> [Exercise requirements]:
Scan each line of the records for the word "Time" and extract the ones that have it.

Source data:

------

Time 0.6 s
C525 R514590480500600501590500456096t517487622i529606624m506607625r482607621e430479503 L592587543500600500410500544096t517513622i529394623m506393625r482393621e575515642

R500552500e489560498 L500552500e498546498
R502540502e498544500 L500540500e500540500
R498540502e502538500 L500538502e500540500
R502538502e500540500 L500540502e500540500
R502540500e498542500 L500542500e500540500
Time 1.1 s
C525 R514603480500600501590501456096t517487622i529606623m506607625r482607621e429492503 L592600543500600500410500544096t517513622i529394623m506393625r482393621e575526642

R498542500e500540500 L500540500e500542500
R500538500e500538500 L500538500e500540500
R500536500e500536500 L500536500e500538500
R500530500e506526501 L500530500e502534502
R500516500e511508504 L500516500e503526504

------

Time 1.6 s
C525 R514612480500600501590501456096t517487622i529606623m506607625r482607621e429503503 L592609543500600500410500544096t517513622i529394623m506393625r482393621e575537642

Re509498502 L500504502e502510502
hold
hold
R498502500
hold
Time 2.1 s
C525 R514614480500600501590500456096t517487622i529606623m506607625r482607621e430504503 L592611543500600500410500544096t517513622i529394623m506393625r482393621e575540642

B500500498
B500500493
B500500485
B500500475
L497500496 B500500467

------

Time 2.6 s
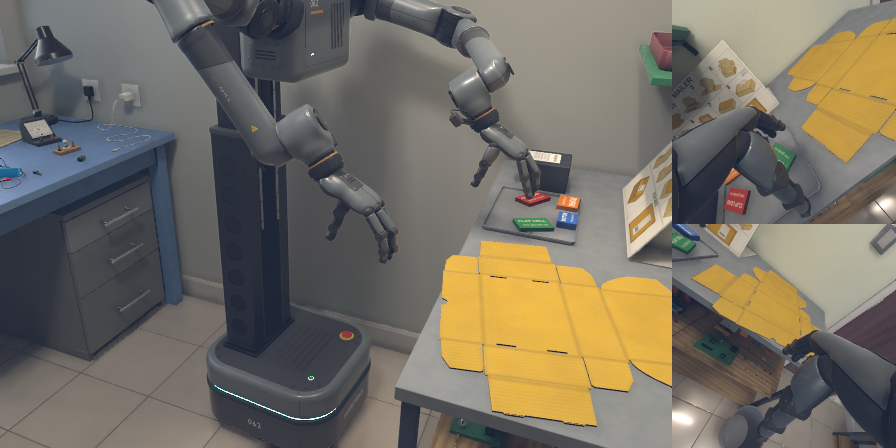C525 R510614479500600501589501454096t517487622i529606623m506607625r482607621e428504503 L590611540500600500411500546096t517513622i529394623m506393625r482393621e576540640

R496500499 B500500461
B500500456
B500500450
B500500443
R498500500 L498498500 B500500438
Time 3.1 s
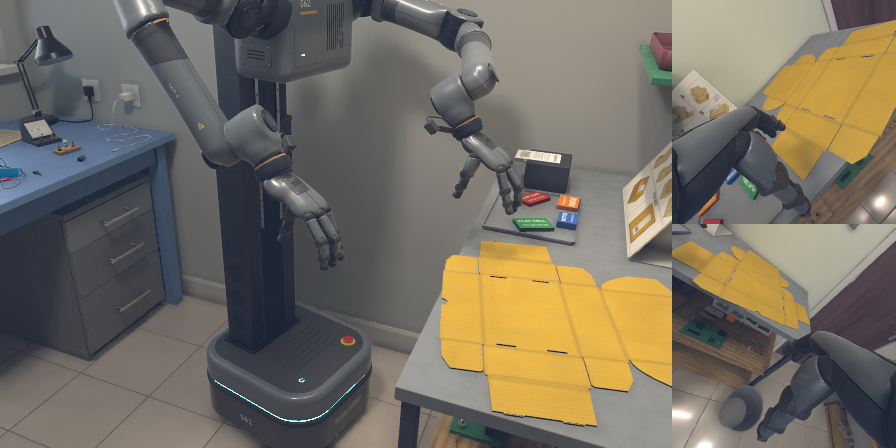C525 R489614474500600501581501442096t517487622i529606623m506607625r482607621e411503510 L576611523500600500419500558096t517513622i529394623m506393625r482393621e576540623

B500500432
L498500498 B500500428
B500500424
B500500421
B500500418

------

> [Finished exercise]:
Time 0.6 s
Time 1.1 s
Time 1.6 s
Time 2.1 s
Time 2.6 s
Time 3.1 s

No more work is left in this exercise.